Historical population
| Census | Pop. | Note | %± |
| 1880 | 402 |  | — |
| 1890 | 560 |  | 39.3% |
| 1900 | 652 |  | 16.4% |
| 1910 | 936 |  | 43.6% |
| 1920 | 1,225 |  | 30.9% |
| 1930 | 1,573 |  | 28.4% |
| 1940 | 1,452 |  | −7.7% |
| 1950 | 1,299 |  | −10.5% |
| 1960 | 970 |  | −25.3% |
| 1970 | 829 |  | −14.5% |
| 1980 | 966 |  | 16.5% |
| 1990 | 648 |  | −32.9% |
| 2000 | 613 |  | −5.4% |
| 2010 | 584 |  | −4.7% |
| 2020 | 438 |  | −25.0% |
U.S. Decennial Census

===2010 census===
As of the census of 2010, there were 584 people, 255 households, and 163 families living in the town. The population density was 578.2 PD/sqmi. There were 304 housing units at an average density of 301.0 /mi2. The racial makeup of the town was 99.5% White, 0.2% from other races, and 0.3% from two or more races.

There were 255 households, of which 23.1% had children under the age of 18 living with them, 51.4% were married couples living together, 8.6% had a female householder with no husband present, 3.9% had a male householder with no wife present, and 36.1% were non-families. 32.9% of all households were made up of individuals, and 19.2% had someone living alone who was 65 years of age or older. The average household size was 2.29 and the average family size was 2.88.

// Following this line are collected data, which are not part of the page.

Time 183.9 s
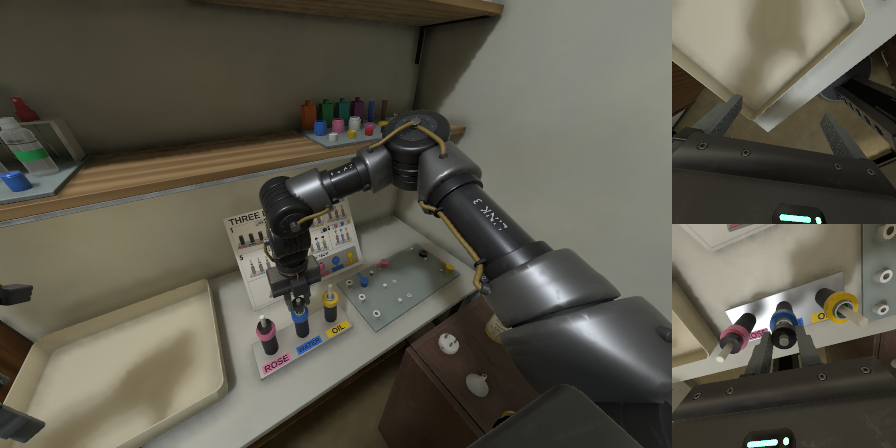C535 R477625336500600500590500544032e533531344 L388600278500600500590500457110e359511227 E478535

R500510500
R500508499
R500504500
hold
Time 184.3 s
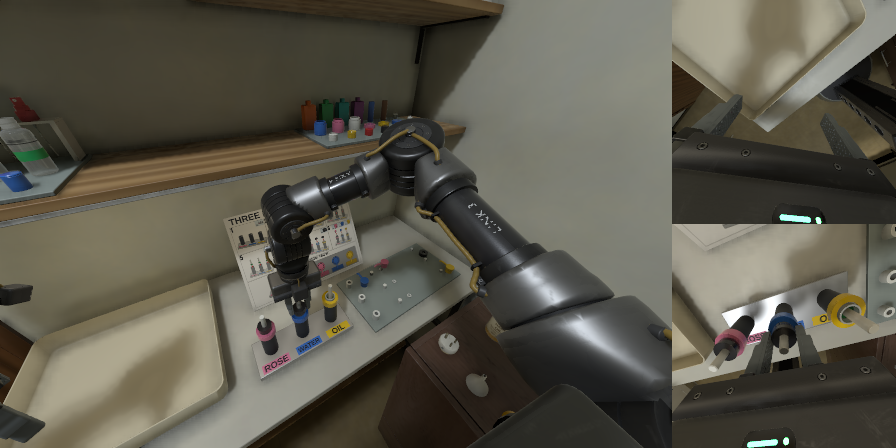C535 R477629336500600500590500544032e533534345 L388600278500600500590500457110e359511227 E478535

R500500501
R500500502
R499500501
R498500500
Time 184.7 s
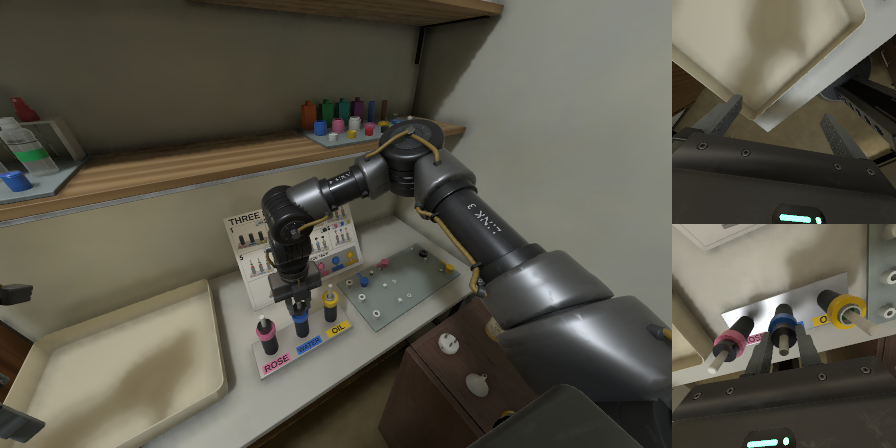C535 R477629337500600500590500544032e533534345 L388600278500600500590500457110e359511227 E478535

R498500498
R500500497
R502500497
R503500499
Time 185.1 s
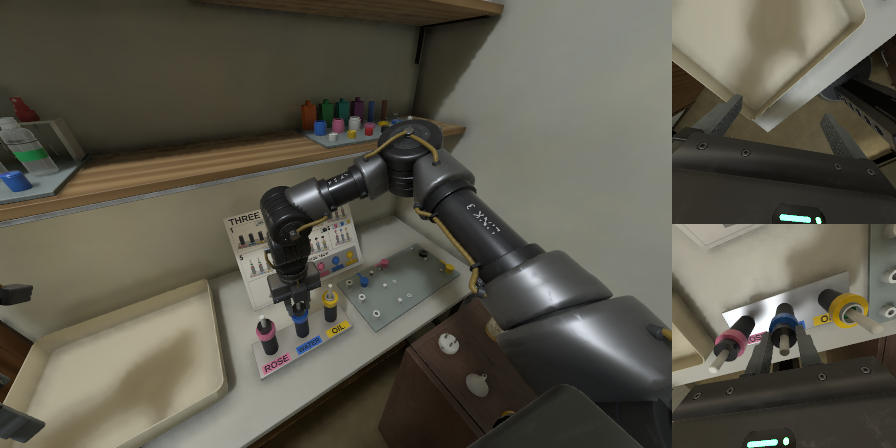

The median age in the town was 48 years. 18.8% of residents were under the age of 18; 5.7% were between the ages of 18 and 24; 20.4% were from 25 to 44; 35.1% were from 45 to 64; and 20% were 65 years of age or older. The gender makeup of the town was 48.3% male and 51.7% female.

===2000 census===
As of the census of 2000, there were 613 people, 260 households, and 164 families living in the town. The population density was 582.0 /mi2. There were 304 housing units at an average density of 288.6 /mi2. The racial makeup of the town was 98.53% White, 0.16% African American, 0.33% Asian, and 0.98% from two or more races.

There were 260 households, out of which 24.2% had children under the age of 18 living with them, 47.3% were married couples living together, 11.5% had a female householder with no husband present, and 36.9% were non-families. 33.8% of all households were made up of individuals, and 20.4% had someone living alone who was 65 years of age or older. The average household size was 2.36 and the average family size was 2.98.

In the town, the population was spread out, with 21.4% under the age of 18, 8.3% from 18 to 24, 26.9% from 25 to 44, 23.8% from 45 to 64, and 19.6% who were 65 years of age or older. The median age was 42 years. For every 100 females, there were 88.6 males. For every 100 females age 18 and over, there were 82.6 males.

The median income for a household in the town was $28,125, and the median income for a family was $32,813. Males had a median income of $25,962 versus $12,750 for females. The per capita income for the town was $14,663. About 7.6% of families and 12.6% of the population were below the poverty line, including 14.0% of those under age 18 and 10.5% of those age 65 or over.